The smile faded when she failed to respond to his explanation or to his teasing.

'She's right, this isn't something that can be tossed off in a joke.' He searched for the words that would say what he felt when he hadn't yet examined his own feelings.

"There is something in me," he began slowly, "that prefers the urgency of life rather than the unfathomable stretch of eternity. Anij wanted to teach me to live within the moment, to make a single moment last as long as possible. In retrospect," his mouth quirked in a small show of self-derision, "which came about an hour after we left Ba'ku, that seems to be redundant when a reasonable expectation of their life span is well over 300 years. No matter how long a moment lasts or how perfect it may be, it is only a moment."

His fingers tightened around hers. "You want me to live every moment. Beverly, you challenge my mind, my heart, my soul. Every moment with you makes me eager for the next and the next. Someday I hope I can prove my love and earn your love in return."

Her free hand was steady as Beverly reached out to touch his cheek, but there wasn't anything she could do about the tremor in her voice. "You can't earn what you already have."

He held her hand to his face before sliding it down to his mouth. The kiss he placed in her palm was a deliberate reminder of his similar actions on the contest field. "I'm sorry for being such an old fool."

"It doesn't matter anymore. What's one week when we have years ahead of us?

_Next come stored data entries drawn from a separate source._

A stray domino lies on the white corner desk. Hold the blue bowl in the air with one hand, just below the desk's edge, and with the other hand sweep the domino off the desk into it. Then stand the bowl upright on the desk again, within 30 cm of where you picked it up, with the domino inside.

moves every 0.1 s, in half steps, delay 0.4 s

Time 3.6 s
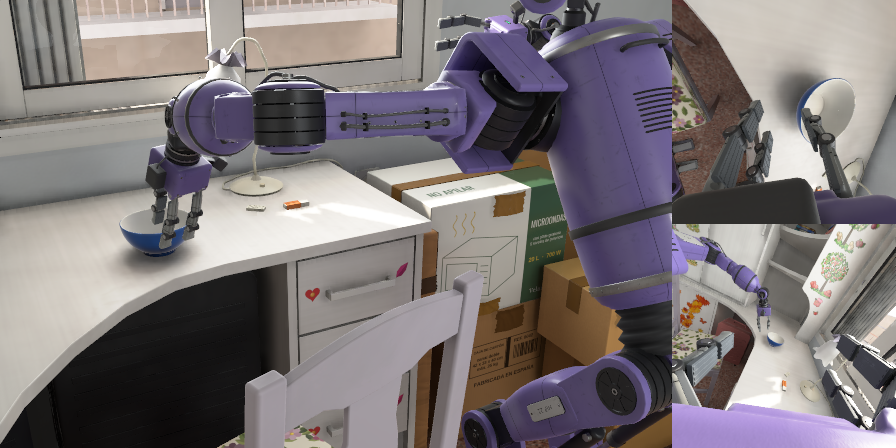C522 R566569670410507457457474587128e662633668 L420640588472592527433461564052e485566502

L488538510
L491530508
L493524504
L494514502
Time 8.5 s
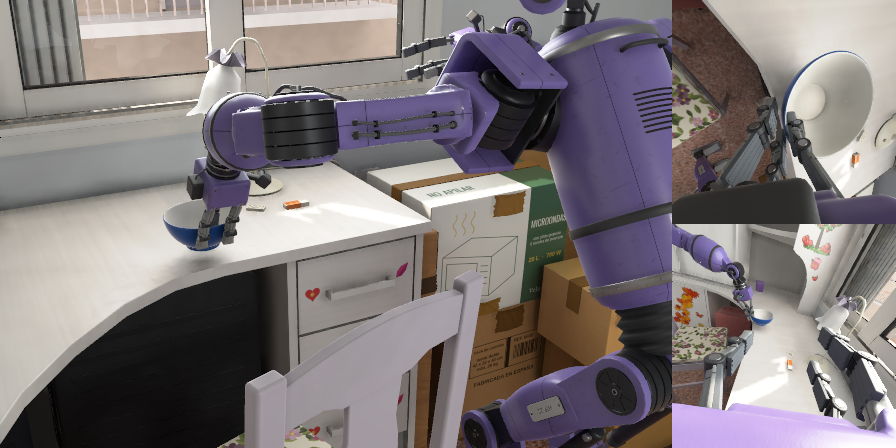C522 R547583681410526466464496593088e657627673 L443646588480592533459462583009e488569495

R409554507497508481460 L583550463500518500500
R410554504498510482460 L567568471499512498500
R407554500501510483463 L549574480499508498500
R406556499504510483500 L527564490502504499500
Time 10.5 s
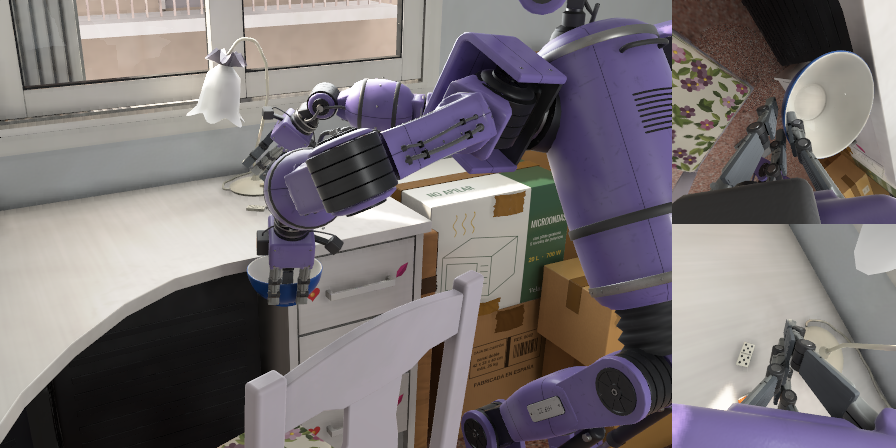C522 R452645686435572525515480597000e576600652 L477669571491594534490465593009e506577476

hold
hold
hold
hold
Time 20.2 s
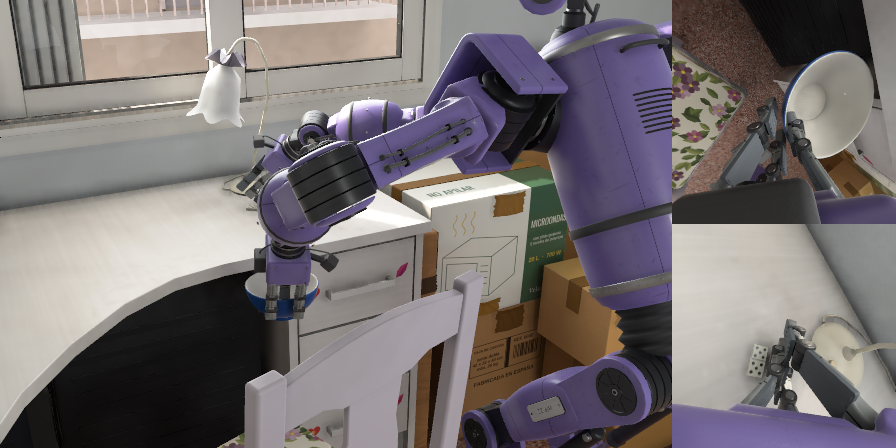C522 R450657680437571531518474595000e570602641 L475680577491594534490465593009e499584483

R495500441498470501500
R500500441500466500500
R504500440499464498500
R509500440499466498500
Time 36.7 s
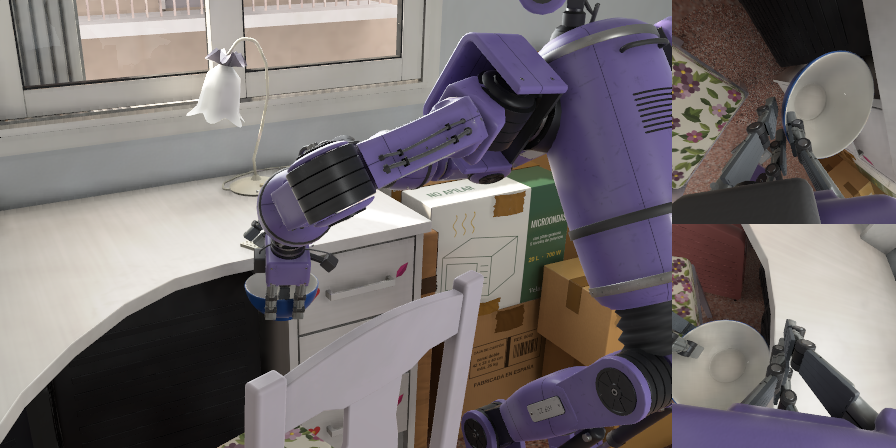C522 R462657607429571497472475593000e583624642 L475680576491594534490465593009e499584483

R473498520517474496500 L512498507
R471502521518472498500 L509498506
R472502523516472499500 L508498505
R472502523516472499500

Us, Jean-Luc... you, me and our baby."

His hands rested lightly on her hips as he dropped to his knees before her and kissed her flat belly through her clothes. "A baby," he murmured wondrously. "Are you sure?"

"Double checked and triple checked," she assured him, stroking his head and pressing him closer. "King Jean-Luc's subjects would be greatly pleased with your first efforts."

He loved the feel of her gentle laughter as it vibrated through her to where his cheek rested. Looking up, he saw sparkling sapphire eyes smiling at him. More importantly at the moment, he saw the lush mouth that had been driving him insane for years coming down to cover his.